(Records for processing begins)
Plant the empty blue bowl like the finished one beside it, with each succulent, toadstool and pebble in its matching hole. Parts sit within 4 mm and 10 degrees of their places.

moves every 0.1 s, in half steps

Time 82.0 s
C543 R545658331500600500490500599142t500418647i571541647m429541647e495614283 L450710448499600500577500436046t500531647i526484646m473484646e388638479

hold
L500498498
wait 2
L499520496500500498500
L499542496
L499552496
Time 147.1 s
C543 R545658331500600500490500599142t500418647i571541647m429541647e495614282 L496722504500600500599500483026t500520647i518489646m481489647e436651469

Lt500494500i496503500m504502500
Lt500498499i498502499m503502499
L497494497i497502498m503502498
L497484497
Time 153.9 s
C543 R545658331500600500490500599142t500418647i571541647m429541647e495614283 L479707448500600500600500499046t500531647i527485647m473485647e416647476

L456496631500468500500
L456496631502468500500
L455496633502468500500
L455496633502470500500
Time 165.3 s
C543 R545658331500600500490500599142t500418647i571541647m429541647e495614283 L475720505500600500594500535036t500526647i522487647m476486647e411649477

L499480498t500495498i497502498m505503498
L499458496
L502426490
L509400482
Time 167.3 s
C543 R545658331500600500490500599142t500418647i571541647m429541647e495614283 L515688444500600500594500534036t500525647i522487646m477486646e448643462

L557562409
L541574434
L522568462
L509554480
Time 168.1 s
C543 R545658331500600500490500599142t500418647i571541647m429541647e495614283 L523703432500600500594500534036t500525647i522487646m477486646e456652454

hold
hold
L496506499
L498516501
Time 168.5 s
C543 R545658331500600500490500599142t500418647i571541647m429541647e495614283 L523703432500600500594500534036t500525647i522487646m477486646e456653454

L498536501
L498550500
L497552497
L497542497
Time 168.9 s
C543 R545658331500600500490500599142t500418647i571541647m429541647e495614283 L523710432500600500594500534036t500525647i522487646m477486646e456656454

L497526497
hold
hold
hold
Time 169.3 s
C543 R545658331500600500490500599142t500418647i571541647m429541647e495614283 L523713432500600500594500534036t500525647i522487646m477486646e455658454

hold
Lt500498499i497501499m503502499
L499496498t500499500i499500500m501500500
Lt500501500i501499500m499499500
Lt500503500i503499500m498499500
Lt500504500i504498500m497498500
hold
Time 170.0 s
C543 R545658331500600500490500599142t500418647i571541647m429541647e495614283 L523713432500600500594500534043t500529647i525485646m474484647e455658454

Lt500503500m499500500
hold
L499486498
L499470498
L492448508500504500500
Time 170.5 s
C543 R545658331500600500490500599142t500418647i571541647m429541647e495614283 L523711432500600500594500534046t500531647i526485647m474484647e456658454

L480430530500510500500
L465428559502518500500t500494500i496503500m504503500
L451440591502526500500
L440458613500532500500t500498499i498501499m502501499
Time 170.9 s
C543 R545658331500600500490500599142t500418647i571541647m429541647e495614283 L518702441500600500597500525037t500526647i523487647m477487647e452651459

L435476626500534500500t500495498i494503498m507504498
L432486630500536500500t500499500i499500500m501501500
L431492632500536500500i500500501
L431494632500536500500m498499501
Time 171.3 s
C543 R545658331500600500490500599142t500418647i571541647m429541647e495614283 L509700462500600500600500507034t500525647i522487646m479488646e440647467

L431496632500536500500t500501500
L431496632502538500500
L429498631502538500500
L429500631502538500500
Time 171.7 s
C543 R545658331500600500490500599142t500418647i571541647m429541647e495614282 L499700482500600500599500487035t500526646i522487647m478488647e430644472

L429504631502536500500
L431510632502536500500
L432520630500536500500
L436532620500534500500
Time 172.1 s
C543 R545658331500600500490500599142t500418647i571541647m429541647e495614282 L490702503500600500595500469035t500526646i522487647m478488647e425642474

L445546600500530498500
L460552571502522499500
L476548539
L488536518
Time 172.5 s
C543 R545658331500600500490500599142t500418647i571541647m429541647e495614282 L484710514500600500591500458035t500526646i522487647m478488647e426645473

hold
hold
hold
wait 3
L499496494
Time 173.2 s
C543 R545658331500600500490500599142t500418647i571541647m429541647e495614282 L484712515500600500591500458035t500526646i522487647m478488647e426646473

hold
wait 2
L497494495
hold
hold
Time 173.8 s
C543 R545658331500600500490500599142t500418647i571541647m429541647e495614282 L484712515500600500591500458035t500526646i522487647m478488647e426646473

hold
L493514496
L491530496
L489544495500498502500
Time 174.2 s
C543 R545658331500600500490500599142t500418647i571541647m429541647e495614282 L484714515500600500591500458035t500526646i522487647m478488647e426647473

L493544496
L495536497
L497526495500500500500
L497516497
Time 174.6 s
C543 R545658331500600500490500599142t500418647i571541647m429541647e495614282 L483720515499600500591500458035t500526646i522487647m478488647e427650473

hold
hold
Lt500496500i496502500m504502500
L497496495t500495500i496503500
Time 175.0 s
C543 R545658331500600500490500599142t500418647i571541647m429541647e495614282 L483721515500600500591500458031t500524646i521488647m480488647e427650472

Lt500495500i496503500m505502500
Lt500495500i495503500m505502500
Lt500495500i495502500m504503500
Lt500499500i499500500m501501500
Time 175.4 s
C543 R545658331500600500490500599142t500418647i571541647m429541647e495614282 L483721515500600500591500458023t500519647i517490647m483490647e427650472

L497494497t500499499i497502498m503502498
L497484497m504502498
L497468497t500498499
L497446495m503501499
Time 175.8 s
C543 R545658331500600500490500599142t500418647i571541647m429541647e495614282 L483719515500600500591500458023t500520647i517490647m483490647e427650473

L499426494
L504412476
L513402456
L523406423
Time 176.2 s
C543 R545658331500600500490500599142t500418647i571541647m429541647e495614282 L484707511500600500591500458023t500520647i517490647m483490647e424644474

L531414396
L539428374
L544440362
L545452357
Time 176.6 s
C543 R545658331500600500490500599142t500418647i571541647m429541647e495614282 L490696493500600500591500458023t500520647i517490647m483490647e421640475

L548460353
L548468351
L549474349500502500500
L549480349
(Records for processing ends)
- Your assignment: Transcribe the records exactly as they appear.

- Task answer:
Plant the empty blue bowl like the finished one beside it, with each succulent, toadstool and pebble in its matching hole. Parts sit within 4 mm and 10 degrees of their places.

moves every 0.1 s, in half steps

Time 82.0 s
C543 R545658331500600500490500599142t500418647i571541647m429541647e495614283 L450710448499600500577500436046t500531647i526484646m473484646e388638479

hold
L500498498
wait 2
L499520496500500498500
L499542496
L499552496
Time 147.1 s
C543 R545658331500600500490500599142t500418647i571541647m429541647e495614282 L496722504500600500599500483026t500520647i518489646m481489647e436651469

Lt500494500i496503500m504502500
Lt500498499i498502499m503502499
L497494497i497502498m503502498
L497484497
Time 153.9 s
C543 R545658331500600500490500599142t500418647i571541647m429541647e495614283 L479707448500600500600500499046t500531647i527485647m473485647e416647476

L456496631500468500500
L456496631502468500500
L455496633502468500500
L455496633502470500500
Time 165.3 s
C543 R545658331500600500490500599142t500418647i571541647m429541647e495614283 L475720505500600500594500535036t500526647i522487647m476486647e411649477

L499480498t500495498i497502498m505503498
L499458496
L502426490
L509400482
Time 167.3 s
C543 R545658331500600500490500599142t500418647i571541647m429541647e495614283 L515688444500600500594500534036t500525647i522487646m477486646e448643462

L557562409
L541574434
L522568462
L509554480
Time 168.1 s
C543 R545658331500600500490500599142t500418647i571541647m429541647e495614283 L523703432500600500594500534036t500525647i522487646m477486646e456652454

hold
hold
L496506499
L498516501
Time 168.5 s
C543 R545658331500600500490500599142t500418647i571541647m429541647e495614283 L523703432500600500594500534036t500525647i522487646m477486646e456653454

L498536501
L498550500
L497552497
L497542497
Time 168.9 s
C543 R545658331500600500490500599142t500418647i571541647m429541647e495614283 L523710432500600500594500534036t500525647i522487646m477486646e456656454

L497526497
hold
hold
hold
Time 169.3 s
C543 R545658331500600500490500599142t500418647i571541647m429541647e495614283 L523713432500600500594500534036t500525647i522487646m477486646e455658454

hold
Lt500498499i497501499m503502499
L499496498t500499500i499500500m501500500
Lt500501500i501499500m499499500
Lt500503500i503499500m498499500
Lt500504500i504498500m497498500
hold
Time 170.0 s
C543 R545658331500600500490500599142t500418647i571541647m429541647e495614283 L523713432500600500594500534043t500529647i525485646m474484647e455658454

Lt500503500m499500500
hold
L499486498
L499470498
L492448508500504500500
Time 170.5 s
C543 R545658331500600500490500599142t500418647i571541647m429541647e495614283 L523711432500600500594500534046t500531647i526485647m474484647e456658454

L480430530500510500500
L465428559502518500500t500494500i496503500m504503500
L451440591502526500500
L440458613500532500500t500498499i498501499m502501499
Time 170.9 s
C543 R545658331500600500490500599142t500418647i571541647m429541647e495614283 L518702441500600500597500525037t500526647i523487647m477487647e452651459

L435476626500534500500t500495498i494503498m507504498
L432486630500536500500t500499500i499500500m501501500
L431492632500536500500i500500501
L431494632500536500500m498499501
Time 171.3 s
C543 R545658331500600500490500599142t500418647i571541647m429541647e495614283 L509700462500600500600500507034t500525647i522487646m479488646e440647467

L431496632500536500500t500501500
L431496632502538500500
L429498631502538500500
L429500631502538500500
Time 171.7 s
C543 R545658331500600500490500599142t500418647i571541647m429541647e495614282 L499700482500600500599500487035t500526646i522487647m478488647e430644472

L429504631502536500500
L431510632502536500500
L432520630500536500500
L436532620500534500500
Time 172.1 s
C543 R545658331500600500490500599142t500418647i571541647m429541647e495614282 L490702503500600500595500469035t500526646i522487647m478488647e425642474

L445546600500530498500
L460552571502522499500
L476548539
L488536518
Time 172.5 s
C543 R545658331500600500490500599142t500418647i571541647m429541647e495614282 L484710514500600500591500458035t500526646i522487647m478488647e426645473

hold
hold
hold
wait 3
L499496494
Time 173.2 s
C543 R545658331500600500490500599142t500418647i571541647m429541647e495614282 L484712515500600500591500458035t500526646i522487647m478488647e426646473

hold
wait 2
L497494495
hold
hold
Time 173.8 s
C543 R545658331500600500490500599142t500418647i571541647m429541647e495614282 L484712515500600500591500458035t500526646i522487647m478488647e426646473

hold
L493514496
L491530496
L489544495500498502500
Time 174.2 s
C543 R545658331500600500490500599142t500418647i571541647m429541647e495614282 L484714515500600500591500458035t500526646i522487647m478488647e426647473

L493544496
L495536497
L497526495500500500500
L497516497
Time 174.6 s
C543 R545658331500600500490500599142t500418647i571541647m429541647e495614282 L483720515499600500591500458035t500526646i522487647m478488647e427650473

hold
hold
Lt500496500i496502500m504502500
L497496495t500495500i496503500
Time 175.0 s
C543 R545658331500600500490500599142t500418647i571541647m429541647e495614282 L483721515500600500591500458031t500524646i521488647m480488647e427650472

Lt500495500i496503500m505502500
Lt500495500i495503500m505502500
Lt500495500i495502500m504503500
Lt500499500i499500500m501501500
Time 175.4 s
C543 R545658331500600500490500599142t500418647i571541647m429541647e495614282 L483721515500600500591500458023t500519647i517490647m483490647e427650472

L497494497t500499499i497502498m503502498
L497484497m504502498
L497468497t500498499
L497446495m503501499
Time 175.8 s
C543 R545658331500600500490500599142t500418647i571541647m429541647e495614282 L483719515500600500591500458023t500520647i517490647m483490647e427650473

L499426494
L504412476
L513402456
L523406423
Time 176.2 s
C543 R545658331500600500490500599142t500418647i571541647m429541647e495614282 L484707511500600500591500458023t500520647i517490647m483490647e424644474

L531414396
L539428374
L544440362
L545452357
Time 176.6 s
C543 R545658331500600500490500599142t500418647i571541647m429541647e495614282 L490696493500600500591500458023t500520647i517490647m483490647e421640475

L548460353
L548468351
L549474349500502500500
L549480349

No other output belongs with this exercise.